Reporters who approach companies and institutions are apt to run into a wall of PR “underlings” who block the way, as New York Times columnist Dave Carr has noted.

“The modern chief executive lives behind a wall of communications operatives, many of whom ladle out slop meant to obscure rather than reveal,” he wrote. “Reporters have to work their way past background conversations with underlings, written statements that say nothing, and that increasingly hardy perennial: the ‘no comment.’”

What panelists might do is recommend that groups like PRSA, IABC, Arthur W. Page Society, PR Seminar, National Investor Relations Institute, Publicity Clubs in New York and Chicago, etc., open their lists to reporters.

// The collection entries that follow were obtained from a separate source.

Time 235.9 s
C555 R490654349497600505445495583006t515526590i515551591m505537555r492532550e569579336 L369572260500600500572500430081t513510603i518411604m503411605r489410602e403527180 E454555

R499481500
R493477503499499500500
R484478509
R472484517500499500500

That would help to level the playing field.

Reporters are bombarded by pitches from Cision and another sponsor of this event, PR Newswire. Our “quarantined” e-mail is usually far over the 1,000 mark and even more pitches from them are in a “junk mail” category. It’s time for PR people to get “back in the swim” and stop being prima donnas.

Since this is a PR Society event and Tchividjian, a member of the national Ethics Board is conducting it, panelists should look at whether the Society is engaging in any sort of deception. It’s supposed to be practicing at the highest possible ethical level in order to set a good example.

Panelists are being e-mailed our articles on the Society’s financial statements which a CPA says fail to properly reflect net assets since dues are booked as cash rather than as a deferred liability. This is a violation of Section 958-605-25-1 of the Financial Accounting Standards Board.

Other concrete topics that need discussion are the PR surrounding the just-ended Israel/Gaza battle and Russia’s incursions in Ukraine.

Russia's behavior has put Ketchum on the spot, according to reports in NYT and elsewhere.

Massive PR efforts are now taking place on the issue of whether and what war crimes may have been committed in the just ended battle of the people of Gaza and Israel.

Prime Minister Benjamin Netanyahu spelled out Israel’s position in a nearly hour-long interview with Fox Newscaster Sean Hannity Aug. 7. The link contains a 5,126-word transcript.

Fairness & Accuracy in Media questioned the objectivity of U.S. media in reporting on the conflict. A 13-page article in the Sept. 1 New Yorker explored the influence of the American Israel Public Affairs Committee on the U.S. Congress.

The panel should look at the communications of both sides and judge whether the high standards of the Society’s Code are being followed including promises of “fair dealing” and “protecting and advancing the free flow of accurate and truthful information.”